Friday, May 18, 2007

Silverlight - Book

Greetings,

I am currently working on a book aimed at Silverlight 1.1. I am seeking comments from you regarding any of the following:
  • What are somethings you really like in your technical books?
  • What are somethings you really dislike in your technical books?
  • Are there any items you would really like to see in this book?

I will be posting a variety of code samples, thoughts, and other mumblings throughout this authoring endeavor.

Thanks!
Chad

4 comments:

John said...

Today, books need to add value to on-line documentation. On-line resources are particularly effective at providing referenence, so don't do that.

Make sure you pace yourself and your reader. There's a lot of books that start with a potted history, then a lot of detail on really simple topics. Then the author runs out of time and starts chasing through advanced topics with little explanation. That's where we really need the detail. For contrast Charles Petzold is a great example of an author who keeps the pace even.

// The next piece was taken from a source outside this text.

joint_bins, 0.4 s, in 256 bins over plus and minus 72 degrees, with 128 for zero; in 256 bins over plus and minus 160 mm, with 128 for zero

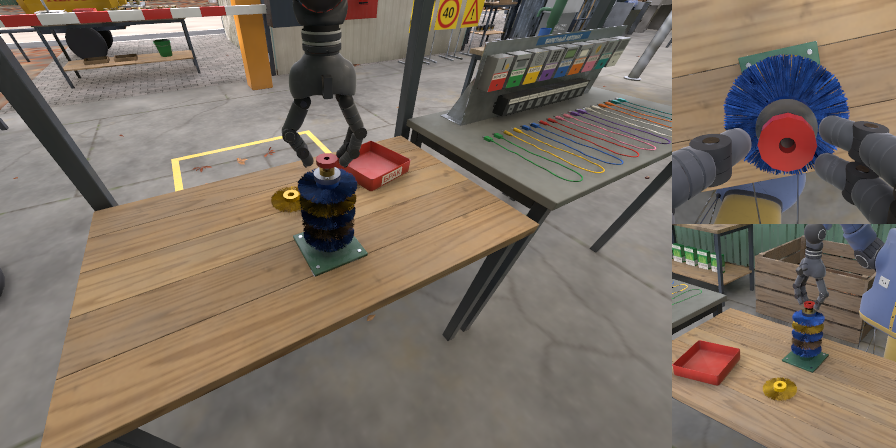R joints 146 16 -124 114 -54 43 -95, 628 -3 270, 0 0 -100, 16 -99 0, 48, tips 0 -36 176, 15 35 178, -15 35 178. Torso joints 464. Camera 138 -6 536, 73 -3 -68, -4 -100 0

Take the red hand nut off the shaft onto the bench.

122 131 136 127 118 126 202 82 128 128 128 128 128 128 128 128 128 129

I loved "Philip and Alex's Guide to Web Publishing" for the way it presented the thought process as well as conclusions.

As well as the techology, I'd think there was a lot of value for developers in tackling the new challenges we face:

-How to collaborate with designers.
-Enough detail on capabilities to know where to look in the reference, and how to explain those capabilities to usability engineers.
-Background to the technical decisions made by MS, such as the full screen notification. So these can be explained to business decision makers, rather than spending time trying to subvert them.
-Real world architectures e.g. interacting with CMS systems.

Anonymous said...

hey there, that's great you're writing a book, I'm looking forward to these new WPF books, unfortunately in NZ there's not much of a community yet! anyway I have a couple of things I don't like in books so I thought I'd contribute my two cents...

1. I don't like books that focus on building one project throughout the entire book - it makes it really hard to pick up the book and go straight to Chapter 9... plus it can make it hard to apply the skills to different projects. So a variety of different examples is good.

2. I think the biggest problem with text books is that they take 800 pages to say what could have been said in 50 if they cut straight to the chase - I don't have much time, so I really appreciate it when chapters are summarised and indexed correctly!

And a spaced out layout always makes reading easier.

Hope that helps... can't wait to read the book,

Cheers,
Nas

Anonymous said...

hi,

this was posted in may so may be i m late for this but here are my comments. It would be really helpful if you can demonstrate practicle example as well as hello world example. It is very important to understand where silveright can be used in real world applications. We are know we can create dynamic watch from it :). Some illustration would be nice too. i.e. core design of slverlight

Anonymous said...

I'm an architecture and systems person and guess i find a contextual statement helps me understand what it is i'm dealing with, ie black box description of the component parts around Silverlight, both Client and Server side. Then Hello World, then in the case of Silverlight, data IO and UI manipulation, ie integrating Browser and Silverlight programming approaches, then beef up the Silverlight XAML examples, timelines, then discussion of data communications with WebServices, and then deployment. In my experience good books address the difficult challenges and address practical examples of real world uses. Hope that helps... and you'll have at least one customer!!